Installing and Importing Scikit-learn
To install Scikit-learn, use Python's package manager pip with the following command:
pip install scikit-learn
Once installed, import Scikit-learn modules into a Python script or environment using the import statement. For example:
import sklearn
Machine Learning Techniques Supported by Scikit-learn
1. Supervised Learning
Supervised learning involves training models using labeled data, where the correct output is already known.
- Classification: Scikit-learn provides multiple algorithms to predict categorical outcomes, such as logistic regression, decision trees, random forests, support vector machines (SVMs) and gradient boosting.
- Regression: Regression models are used to predict continuous numerical values. Scikit-learn supports linear regression, support vector regression and decision tree regression.
Example: Logistic Regression Algorithm
Logistic Regression is a supervised machine learning algorithm used to predict categories (yes/no, spam/not spam, disease/no disease). It works by estimating the probability of an outcome and is simple, easy to interpret and effective for problems where classes can be separated.
This example uses Logistic Regression to classify flowers in the Iris dataset and check how accurately the model predicts their types.
import numpy as np
import matplotlib.pyplot as plt
from sklearn import datasets
from sklearn.model_selection import train_test_split
from sklearn.preprocessing import StandardScaler
from sklearn.linear_model import LogisticRegression
from sklearn.metrics import accuracy_score, classification_report
iris = datasets.load_iris()
X = iris.data
y = iris.target
X_train, X_test, y_train, y_test = train_test_split(X, y, test_size=0.3, random_state=42)
scaler = StandardScaler()
X_train = scaler.fit_transform(X_train)
X_test = scaler.transform(X_test)
log_reg = LogisticRegression()
log_reg.fit(X_train, y_train)
y_pred = log_reg.predict(X_test)
accuracy = accuracy_score(y_test, y_pred)
print("Accuracy:", accuracy)
Output
Accuracy: 1.0
2. Unsupervised Learning
Unsupervised learning works with unlabeled data to discover patterns and structure.
- Clustering: Scikit-learn offers clustering techniques to group similar data points, including K-means clustering, DBSCAN and hierarchical clustering.
- Dimensionality Reduction: To handle high-dimensional data efficiently, Scikit-learn provides techniques like principal component analysis (PCA).
Example: KMeans Algorithm
KMeans groups data into k clusters based on similarity. It is an unsupervised learning algorithm, ideal for tasks like customer segmentation, image compression and anomaly detection, especially when the underlying data structure is unknown.
This program demonstrates how to use KMeans clustering from Scikit-learn to group the Iris dataset into three clusters based on feature similarity.

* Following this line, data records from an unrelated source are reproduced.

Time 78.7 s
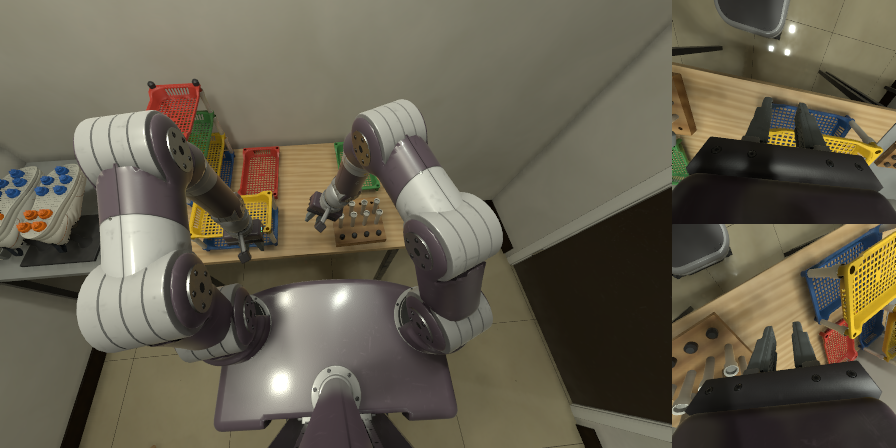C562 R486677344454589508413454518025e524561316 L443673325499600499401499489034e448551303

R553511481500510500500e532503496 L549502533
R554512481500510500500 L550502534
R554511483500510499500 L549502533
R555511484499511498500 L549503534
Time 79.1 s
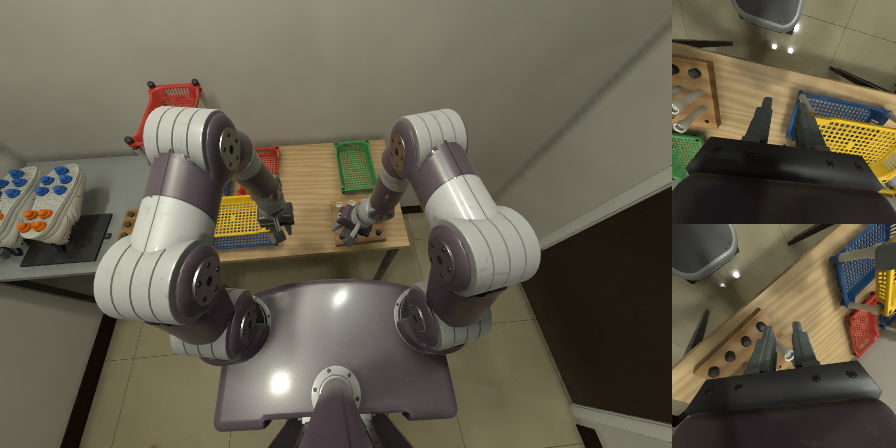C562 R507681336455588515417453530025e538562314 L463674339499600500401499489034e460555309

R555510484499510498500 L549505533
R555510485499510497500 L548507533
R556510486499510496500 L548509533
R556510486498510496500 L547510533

from sklearn.datasets import load_iris
from sklearn.cluster import KMeans
iris = load_iris()
kmeans = KMeans(n_clusters=3)
kmeans.fit(iris.data)
cluster_labels = kmeans.labels_
print("Cluster Labels:", cluster_labels)
Output
Cluster Labels: [1 1 1 1 1 1 1 1 1 1 1 1 1 1 1 1 1 1 1 1 1 1 1 1 1 1 1 1 1 1 1 1 1 1 1 1 1
1 1 1 1 1 1 1 1 1 1 1 1 1 2 0 2 0 0 0 0 0 0 0 0 0 0 0 0 0 0 0 0 0 0 0 0 0
0 0 0 2 0 0 0 0 0 0 0 0 0 0 0 0 0 0 0 0 0 0 0 0 0 0 2 0 2 2 2 2 0 2 2 2 2
2 2 0 0 2 2 2 2 0 2 0 2 0 2 2 0 0 2 2 2 2 2 0 2 2 2 2 0 2 2 2 0 2 2 2 0 2
2 0]
Advantages
- Simple and user-friendly interface for machine learning tasks.
- Offers a wide range of algorithms for various tasks like classification, regression, clustering and more.
- Provides tools for data preprocessing, including scaling, normalization and handling missing values.
- Offers metrics for evaluating model performance and techniques like cross-validation for robust assessment.
- Integrates well with other Python libraries like NumPy, Pandas and Matplotlib.